Termino este asedio con una apostilla: el conflicto de la poesía — y el de la literatura misma — no se limita al manejo de ese fusil de asalto que puede ser el lenguaje. Resulta determinante para todo escritor mantener en la mira el potencial revolucionario de lo que escribe (en el sentido innovador pero también subversivo de la palabra) y su carácter político. Lo primero no es más que honestidad literaria: se ha escrito tanta poesía que es casi imposible ofrecer algo que valga la pena de ser leído; lo segundo, una disyuntiva: elegir bando o asumir el riesgo de verse en medio de un fuego cruzado: canónicos contra inconformes; académicos contra irracionales; antipoetas contra nerudianos.
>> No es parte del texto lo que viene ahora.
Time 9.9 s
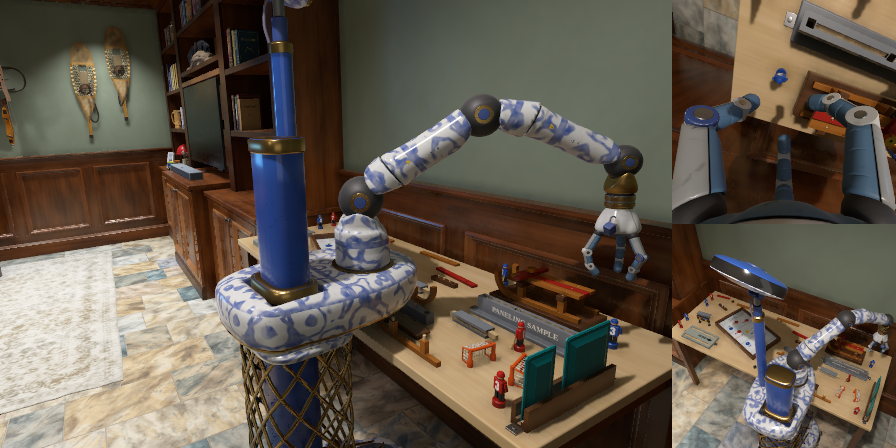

3. Enfrentemos la mala poesía, o mejor dicho, las huestes de entrecomillados-poetas. Esos que a la más ligera provocación se entregan gustosos a los lugares comunes y las frases prefabricadas: para no batallarle, para ahorrarse el esfuerzo que significa la búsqueda de propuestas legítimas e ideas propias, en sus textos se multiplican estereotipos como las garrapatas que invaden el pelaje de cualquier bestia desahuciada. Indoctos pero entusiastas, recurren al escribir oscuro no por profundidad poética sino por falta de contenido. Sus poemas, pues, no dicen nada. Ese vacío — el de la falta de contenido — sí que es profundo: sus textos carecen de imágenes y metáforas no por falta de voluntad, sino por ignorancia. O redundan en estas por el mismo trastorno, que no es abundancia de estilo. Y es eso lo que camufla — o pretende — su ausencia de claridad. Amparada, por supuesto, en concatenaciones verbales inadmisibles por la desmesura de sus pretensiones excéntricas. Además de su terrible escritura; es decir, su fraseo mutilado que juzgan verso. Pero por mí no se disciplinen, sepultureros de la poesía, porque finalmente yo escribo prosa y ya en ella carezco de potestad alguna. Entonces sería oportuno citar el apotegma de Gombrowicz, aquel que advierte que de la poesía no se debe «escribir en tono poético». Por eso, parapetado en mi trinchera ensayístico-narrativa, ametrallo citas: para defender la República literaria de tanto falsario blindado de pretensiones.